There are state-level partnership programs in places as politically diverse as California, Delaware, Colorado, Tennessee, Texas and Indiana. Other partnerships are local and feature collaborations among K-12 schools, employers and civic partners like 3-D Education in Atlanta; YouthForce NOLA in New Orleans; Washington, D.C.’s CityWorks DC; Cristo Rey, a network of 38 Catholic high schools in 24 states; and Wiseburn School District and Da Vinci Charter School in Los Angeles County, awarding associate or bachelor’s degrees through UCLA Extension and El Camino College or College for America.

Support is provided to those creating new programs by national organizations like the Pathways to Prosperity Network, P-Tech Schools and the Linked Learning Alliance.

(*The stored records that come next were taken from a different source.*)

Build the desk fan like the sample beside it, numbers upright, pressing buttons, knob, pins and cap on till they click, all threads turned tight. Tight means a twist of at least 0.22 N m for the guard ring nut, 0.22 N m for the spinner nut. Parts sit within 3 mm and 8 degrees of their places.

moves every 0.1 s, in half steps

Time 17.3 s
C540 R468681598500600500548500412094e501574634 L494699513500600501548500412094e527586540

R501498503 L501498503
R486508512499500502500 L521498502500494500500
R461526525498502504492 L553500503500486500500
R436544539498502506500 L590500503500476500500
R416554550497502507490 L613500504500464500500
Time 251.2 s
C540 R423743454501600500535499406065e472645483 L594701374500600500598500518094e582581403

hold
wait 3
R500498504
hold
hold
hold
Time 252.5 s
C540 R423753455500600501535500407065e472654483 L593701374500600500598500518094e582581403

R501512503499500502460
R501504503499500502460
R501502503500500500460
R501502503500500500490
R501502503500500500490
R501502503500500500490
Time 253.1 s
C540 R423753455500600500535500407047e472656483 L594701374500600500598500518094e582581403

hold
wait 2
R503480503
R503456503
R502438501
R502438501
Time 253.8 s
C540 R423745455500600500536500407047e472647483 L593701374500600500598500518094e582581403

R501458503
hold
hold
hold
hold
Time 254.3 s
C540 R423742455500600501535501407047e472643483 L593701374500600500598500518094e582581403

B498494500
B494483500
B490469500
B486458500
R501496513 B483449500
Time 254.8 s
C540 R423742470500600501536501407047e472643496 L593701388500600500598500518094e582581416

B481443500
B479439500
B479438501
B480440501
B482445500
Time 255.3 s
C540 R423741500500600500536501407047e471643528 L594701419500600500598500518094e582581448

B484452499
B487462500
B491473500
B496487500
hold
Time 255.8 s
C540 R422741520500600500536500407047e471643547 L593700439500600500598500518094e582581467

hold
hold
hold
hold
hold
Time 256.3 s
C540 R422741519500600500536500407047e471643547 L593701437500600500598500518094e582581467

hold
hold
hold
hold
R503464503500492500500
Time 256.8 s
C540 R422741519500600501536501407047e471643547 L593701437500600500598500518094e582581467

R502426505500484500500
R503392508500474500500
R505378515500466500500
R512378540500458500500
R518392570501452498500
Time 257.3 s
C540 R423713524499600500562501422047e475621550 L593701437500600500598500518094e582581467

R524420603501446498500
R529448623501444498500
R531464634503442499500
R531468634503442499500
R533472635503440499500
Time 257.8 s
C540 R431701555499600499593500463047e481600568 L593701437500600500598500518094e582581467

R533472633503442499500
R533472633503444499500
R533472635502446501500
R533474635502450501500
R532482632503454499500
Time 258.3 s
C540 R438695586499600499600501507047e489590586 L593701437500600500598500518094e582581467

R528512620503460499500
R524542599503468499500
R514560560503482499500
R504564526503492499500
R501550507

These diverse programs have five common features: an academic curriculum linked with labor market needs leading to a recognized credential and decent income; career exposure and work, including engagement with and supervision by adults; advisers helping participants make informed choices, ensuring they complete the program; a written civic compact among employers, trade associations and community partners; and supportive local, state and federal policies that make these programs possible.

These initiatives are different from the old high school vocational education that tracked students into occupations based on family backgrounds and other demographic characteristics. They foster opportunity pluralism by offering individuals many pathways to work, career and successful lives.

The pathways approach helps students develop a practical sense of what it means to work in a specific job — an occupational identity — and a more general sense of their values, personalities and abilities, or vocational self. It also can yield faster and cheaper routes to jobs and careers.

The bottom line is that there’s no replacement for the education system’s important face-to-face role in nurturing cross-class friendships and professional connections.  

That’s a welcome back-to-school message.

Disclosure: Walton Family Foundation provides financial support to The 74.